Like many of the tarot court cards, the King of Wands is burdened by gender roles. So here is how I define the King of Wands: Someone who makes things happen—man, woman, or however you identify. And the way the King of Wands makes things is happen is believing they can. He has confidence.
Confidence is a repellant and an attractor at the same time. It’s as if people who have it are up on a stage. On the one hand, you can’t look away from them—they’re towering over you, a spectacle. You want to be like them, glowing under the lights. Whether said lights are of divine origin, or whether they installed the lights themselves for dramatic effect, is something you debate.
But for those who lack it, confidence can be a taunt and a rebuke. You begin to wonder why you are stuck on the ground. You see there are no stairs to join them up on that stage. In order to ascend, you have to build your own stage. And how does that happen? You wonder where they got the building materials and audacity to start construction. Who were they to think they deserved those inches? To stand tall?
This discomfort with other people’s confidence is completely founded. Those without confidence feel like frauds. Those with it often are frauds. I have no empirical data to back this up, but I’ve frequently found that the most confident people I encounter are the most delusional. And yet: They get stuff done! If I had a salt and pepper shaker full of confidence, I’d go give a boost to my brilliant friends, who doubt their brilliance.
The King of Wands stopped worrying about questions of merit a while ago, for whatever reason. He accepts that he has confidence and doesn’t worry about whether he deserves it. Believing in himself is the lubricant that makes his life smoothly. From his perch, he’s able to see how things fit together, and make them happen.

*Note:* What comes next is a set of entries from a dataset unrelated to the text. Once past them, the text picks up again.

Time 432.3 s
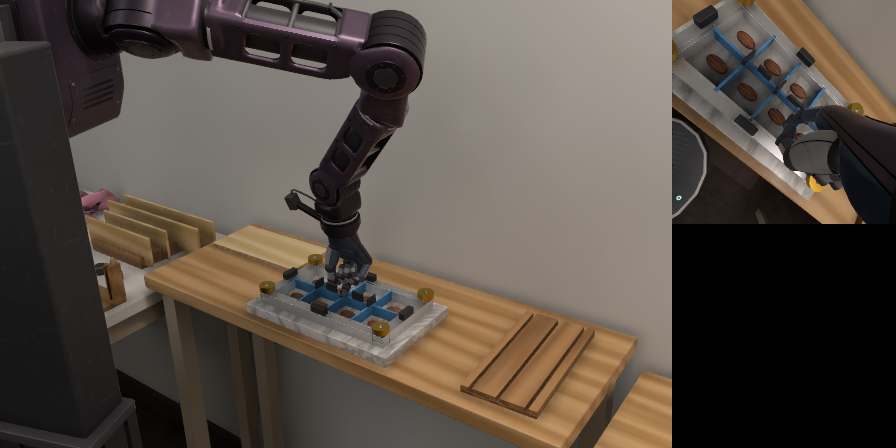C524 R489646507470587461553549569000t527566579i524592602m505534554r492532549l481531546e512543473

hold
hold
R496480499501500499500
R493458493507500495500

It can feel like an actual crazy impossible leap to go from telling yourself good things to actually believing those good things. Trust me! I haven’t mastered it. When I try to be confident, I often feel like Jack Sparrow in Pirates of the Caribbean on a gang plank, waiting for something to save me from falling but not quite sure it will come. I might end up in the water, looking like a fool, being proven I am one.
To this day, I struggle with King of Wands types when I encounter them in real life. I still feel the push and pull of revulsion and magnetism. Ultimately, though, the King of Wands has a lesson for me, and it’s contained in the picture on the Rider Waite Smith deck. There, the King of Wands looks out to the horizon. You can tell he’s thinking of the way forward. He’s a trailblazer who trusts his own perspective to guide the way. True North is your north.

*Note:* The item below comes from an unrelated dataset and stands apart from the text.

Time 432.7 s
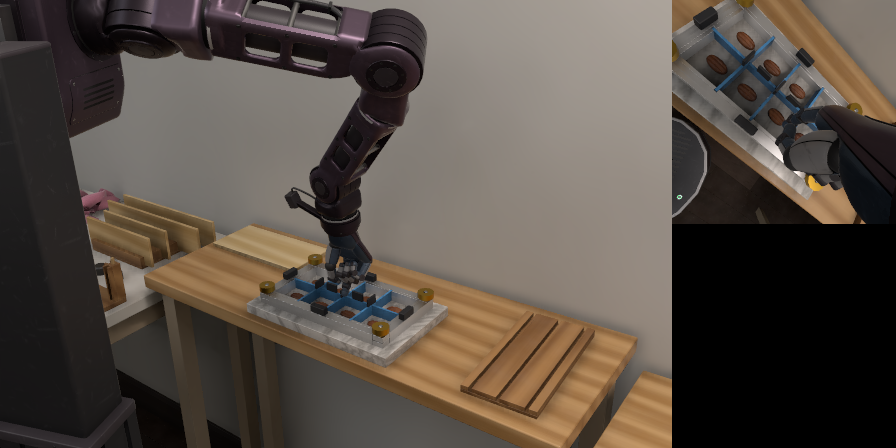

Looking back on that summer, I was irked at much that man believed in himself. That’s because I didn’t believe in myself at all. I was annoyed by his presumption that everyone would want to be enriched by his presence, enlightened by what he had to say. That’s because I was scared to share my voice.
Or, hey, maybe he was just annoying. If I were the King of Wands, I might’ve just said that—and the essay would have ended at the first sentence.
Journaling Prompts
What about you makes you feel confident?
How do you react to confidence in others? Do you admire it or are you suspicious of it? Jealous, even?
What do you think of boosting your confidence?
Start a Story of Your Own
Write a story of your own inspired by the dynamics present in the King of Wands card, starting with this sentence. If you email me your story, I’ll share it in the next newsletter.
Everyone told him he was the best. Then he got to college.
Extra Credit
The next time you walk into a room, tell yourself that you are very beautiful. Repeat this until you believe it.
Go to Sephora. Buy something to make you glow.
Find a positive affirmation that you believe in. Incorporate it into your daily routine.
Do a tarot reading for yourself. Believe that you are gifted with the powers of intuition (because you are!).
Sit in front of a fireplace and be hypnotized by the flames.